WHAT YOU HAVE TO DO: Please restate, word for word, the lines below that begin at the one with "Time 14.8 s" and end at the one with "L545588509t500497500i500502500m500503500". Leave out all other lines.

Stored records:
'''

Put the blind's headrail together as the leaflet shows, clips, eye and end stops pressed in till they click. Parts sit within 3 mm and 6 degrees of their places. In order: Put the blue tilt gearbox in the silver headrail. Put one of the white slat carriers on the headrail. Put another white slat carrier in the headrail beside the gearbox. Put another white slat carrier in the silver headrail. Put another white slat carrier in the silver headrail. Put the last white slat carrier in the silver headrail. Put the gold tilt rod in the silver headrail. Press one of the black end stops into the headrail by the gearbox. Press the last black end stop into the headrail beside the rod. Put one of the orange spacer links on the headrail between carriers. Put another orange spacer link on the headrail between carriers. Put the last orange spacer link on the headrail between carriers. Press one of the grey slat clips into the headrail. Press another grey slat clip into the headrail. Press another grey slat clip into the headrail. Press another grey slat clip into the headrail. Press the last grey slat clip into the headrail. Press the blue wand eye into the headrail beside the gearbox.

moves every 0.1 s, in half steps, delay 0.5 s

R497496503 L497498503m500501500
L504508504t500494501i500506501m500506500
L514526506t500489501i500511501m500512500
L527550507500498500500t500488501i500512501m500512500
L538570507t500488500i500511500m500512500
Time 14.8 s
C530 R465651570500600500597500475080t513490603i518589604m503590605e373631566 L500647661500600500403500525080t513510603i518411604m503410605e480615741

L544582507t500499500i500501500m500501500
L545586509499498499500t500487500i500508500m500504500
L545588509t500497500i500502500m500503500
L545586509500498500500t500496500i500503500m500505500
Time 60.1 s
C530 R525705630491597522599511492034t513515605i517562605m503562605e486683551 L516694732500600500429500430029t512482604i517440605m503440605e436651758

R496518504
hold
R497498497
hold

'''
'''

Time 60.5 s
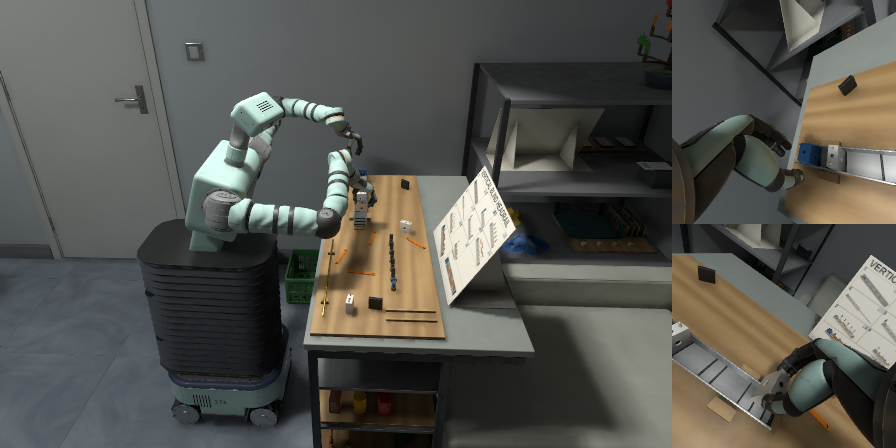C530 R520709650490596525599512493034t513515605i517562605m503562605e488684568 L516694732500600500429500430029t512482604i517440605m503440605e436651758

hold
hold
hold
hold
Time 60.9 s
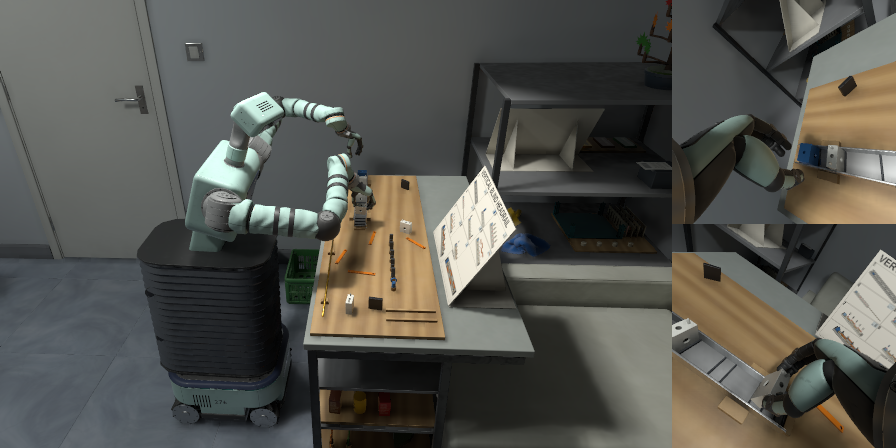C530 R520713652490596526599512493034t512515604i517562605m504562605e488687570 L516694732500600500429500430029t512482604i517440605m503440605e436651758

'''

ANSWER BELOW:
Time 14.8 s
C530 R465651570500600500597500475080t513490603i518589604m503590605e373631566 L500647661500600500403500525080t513510603i518411604m503410605e480615741

L544582507t500499500i500501500m500501500
L545586509499498499500t500487500i500508500m500504500
L545588509t500497500i500502500m500503500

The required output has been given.